Access to clean water is one of the most critical challenges of our time. In South Africa, managing and predicting water quality across sprawling, geographically diverse river systems is essential to optimizing the clean water supply and protecting ecosystems.
Traditionally, monitoring water quality requires expensive, manual ground-level sampling that lacks spatial and temporal continuity. By bridging the gap between sporadic physical water sampling and continuous satellite/climate observation, machine learning can offer a scalable, cost-effective, and robust solution to predict and manage water resources.
This repository contains a full-scale machine learning and data engineering solution built for the EY AI & Data Challenge 2026.
The core objective is to develop a machine learning model capable of forecasting three key water quality parameters across various river locations in South Africa:
- Total Alkalinity
- Electrical Conductance (Salinity/Conductivity)
- Dissolved Reactive Phosphorus (Phosphate levels)
The dataset spans from 2011 to 2015 across approximately 200 river locations.
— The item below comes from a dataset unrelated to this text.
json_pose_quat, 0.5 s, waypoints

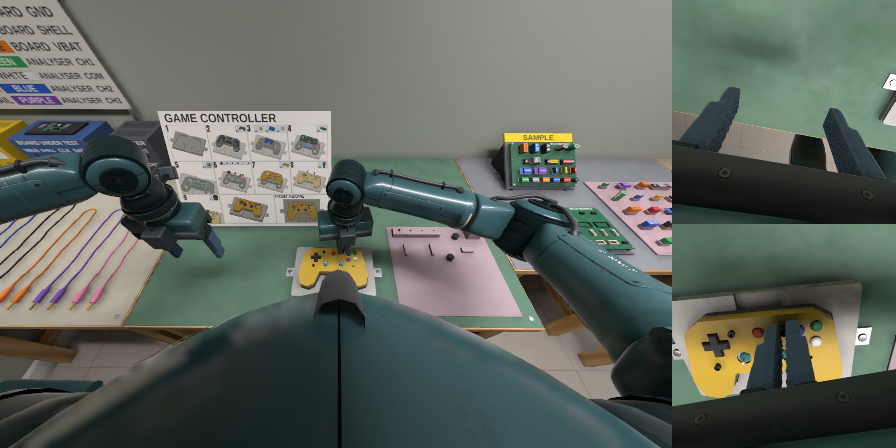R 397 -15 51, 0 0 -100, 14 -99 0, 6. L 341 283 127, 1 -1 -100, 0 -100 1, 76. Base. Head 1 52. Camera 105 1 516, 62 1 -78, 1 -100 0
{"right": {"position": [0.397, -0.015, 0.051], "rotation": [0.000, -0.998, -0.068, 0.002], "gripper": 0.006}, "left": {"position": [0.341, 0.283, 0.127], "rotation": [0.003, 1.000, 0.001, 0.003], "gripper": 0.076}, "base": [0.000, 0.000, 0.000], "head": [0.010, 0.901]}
To build a model that generalizes well, the solution must predict these parameters for a separate validation dataset containing river locations from entirely different regions not present in the training set.
To achieve high-accuracy predictions, this project leverages a multi-modal data pipeline that enriches physical water samples with:
- Satellite Imagery (Landsat): Extracted via the Microsoft Planetary Computer STAC API to capture surface reflectance and turbidity.
- Climate & Weather Datasets (TerraClimate): Providing historical monthly meteorological and water balance data.
This project leverages a modern data-science and cloud data warehouse stack designed for massive scalability:
- Core Language: Python (3.10+)
- Cloud Data Warehouse & Platform: Snowflake (leveraging Snowpark ML, Snowflake Notebooks on Container Runtime, and external access integrations for remote API requests).
- Satellite Data Catalog: Microsoft Planetary Computer STAC API (
pystac_client,planetary_computer). - Data Engineering & Geospatial:
rioxarray,geopandas,xarray,rasterio,shapely,netCDF4,zarr,dask. - Machine Learning & Modeling:
scikit-learn,xgboost,optuna(for hyperparameter tuning). - Visualization:
matplotlib,seaborn.
Unlike standard baseline models, this implementation goes far beyond the benchmark to incorporate advanced machine learning and data engineering workflows:
We extract and calculate physical, chemical, and climate indices directly from Landsat satellite imagery and TerraClimate models:
-
Water & Moisture Indices:
- MNDWI (Modified Normalized Difference Water Index) to highlight open water features.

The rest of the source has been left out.